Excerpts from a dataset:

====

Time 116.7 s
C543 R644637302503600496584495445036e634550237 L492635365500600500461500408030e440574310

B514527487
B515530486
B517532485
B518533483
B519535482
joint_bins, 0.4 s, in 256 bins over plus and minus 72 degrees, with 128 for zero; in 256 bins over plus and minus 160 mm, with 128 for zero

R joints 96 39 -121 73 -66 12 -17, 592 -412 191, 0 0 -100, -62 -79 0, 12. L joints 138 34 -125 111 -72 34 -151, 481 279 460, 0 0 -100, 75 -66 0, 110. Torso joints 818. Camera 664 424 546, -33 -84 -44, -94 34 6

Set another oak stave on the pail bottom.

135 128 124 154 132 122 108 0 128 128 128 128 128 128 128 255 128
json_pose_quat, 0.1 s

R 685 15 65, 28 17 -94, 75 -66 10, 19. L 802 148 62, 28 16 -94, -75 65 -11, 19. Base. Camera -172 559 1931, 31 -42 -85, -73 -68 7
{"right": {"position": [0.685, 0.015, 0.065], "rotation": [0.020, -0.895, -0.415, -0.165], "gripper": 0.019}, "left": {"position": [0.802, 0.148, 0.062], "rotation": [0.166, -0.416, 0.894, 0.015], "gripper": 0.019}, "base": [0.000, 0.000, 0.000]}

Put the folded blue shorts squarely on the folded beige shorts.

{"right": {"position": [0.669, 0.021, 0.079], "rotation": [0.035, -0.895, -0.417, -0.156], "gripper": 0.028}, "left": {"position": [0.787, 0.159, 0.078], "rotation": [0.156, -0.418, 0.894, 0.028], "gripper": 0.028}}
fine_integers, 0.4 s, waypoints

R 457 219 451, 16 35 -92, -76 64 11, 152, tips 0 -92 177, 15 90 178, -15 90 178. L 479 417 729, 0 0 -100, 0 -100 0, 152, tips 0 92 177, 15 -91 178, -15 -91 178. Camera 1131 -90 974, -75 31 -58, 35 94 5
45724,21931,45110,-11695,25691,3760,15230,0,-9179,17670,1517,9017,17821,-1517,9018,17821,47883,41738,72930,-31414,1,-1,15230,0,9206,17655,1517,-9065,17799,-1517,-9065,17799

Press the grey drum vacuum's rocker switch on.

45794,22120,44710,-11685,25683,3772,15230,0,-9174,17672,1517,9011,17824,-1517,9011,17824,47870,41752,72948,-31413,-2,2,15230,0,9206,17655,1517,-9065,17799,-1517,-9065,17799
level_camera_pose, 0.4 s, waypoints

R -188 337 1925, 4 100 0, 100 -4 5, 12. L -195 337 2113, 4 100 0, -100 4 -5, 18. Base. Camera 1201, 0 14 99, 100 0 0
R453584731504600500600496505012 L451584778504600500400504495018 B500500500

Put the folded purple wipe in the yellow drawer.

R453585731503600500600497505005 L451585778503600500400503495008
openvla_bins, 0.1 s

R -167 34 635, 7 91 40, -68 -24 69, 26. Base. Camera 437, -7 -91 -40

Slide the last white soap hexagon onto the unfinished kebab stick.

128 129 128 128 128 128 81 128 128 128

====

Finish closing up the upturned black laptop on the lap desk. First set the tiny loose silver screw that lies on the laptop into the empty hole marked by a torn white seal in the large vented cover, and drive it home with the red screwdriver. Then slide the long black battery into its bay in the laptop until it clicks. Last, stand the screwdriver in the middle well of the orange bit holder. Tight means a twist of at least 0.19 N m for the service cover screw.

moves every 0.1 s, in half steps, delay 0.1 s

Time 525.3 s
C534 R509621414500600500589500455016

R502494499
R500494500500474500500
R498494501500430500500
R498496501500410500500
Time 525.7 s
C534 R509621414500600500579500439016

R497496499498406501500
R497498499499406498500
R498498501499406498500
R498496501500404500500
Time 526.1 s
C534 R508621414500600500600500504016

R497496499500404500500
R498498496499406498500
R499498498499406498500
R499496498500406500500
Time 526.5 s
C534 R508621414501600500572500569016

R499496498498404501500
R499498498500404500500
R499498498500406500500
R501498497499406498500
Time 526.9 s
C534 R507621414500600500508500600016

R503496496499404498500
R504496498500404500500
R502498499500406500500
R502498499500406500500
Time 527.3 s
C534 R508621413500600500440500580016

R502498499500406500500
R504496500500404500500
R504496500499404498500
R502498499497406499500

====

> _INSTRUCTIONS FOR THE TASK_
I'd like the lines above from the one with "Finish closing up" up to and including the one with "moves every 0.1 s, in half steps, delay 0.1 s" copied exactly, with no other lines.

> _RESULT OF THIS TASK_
Finish closing up the upturned black laptop on the lap desk. First set the tiny loose silver screw that lies on the laptop into the empty hole marked by a torn white seal in the large vented cover, and drive it home with the red screwdriver. Then slide the long black battery into its bay in the laptop until it clicks. Last, stand the screwdriver in the middle well of the orange bit holder. Tight means a twist of at least 0.19 N m for the service cover screw.

moves every 0.1 s, in half steps, delay 0.1 s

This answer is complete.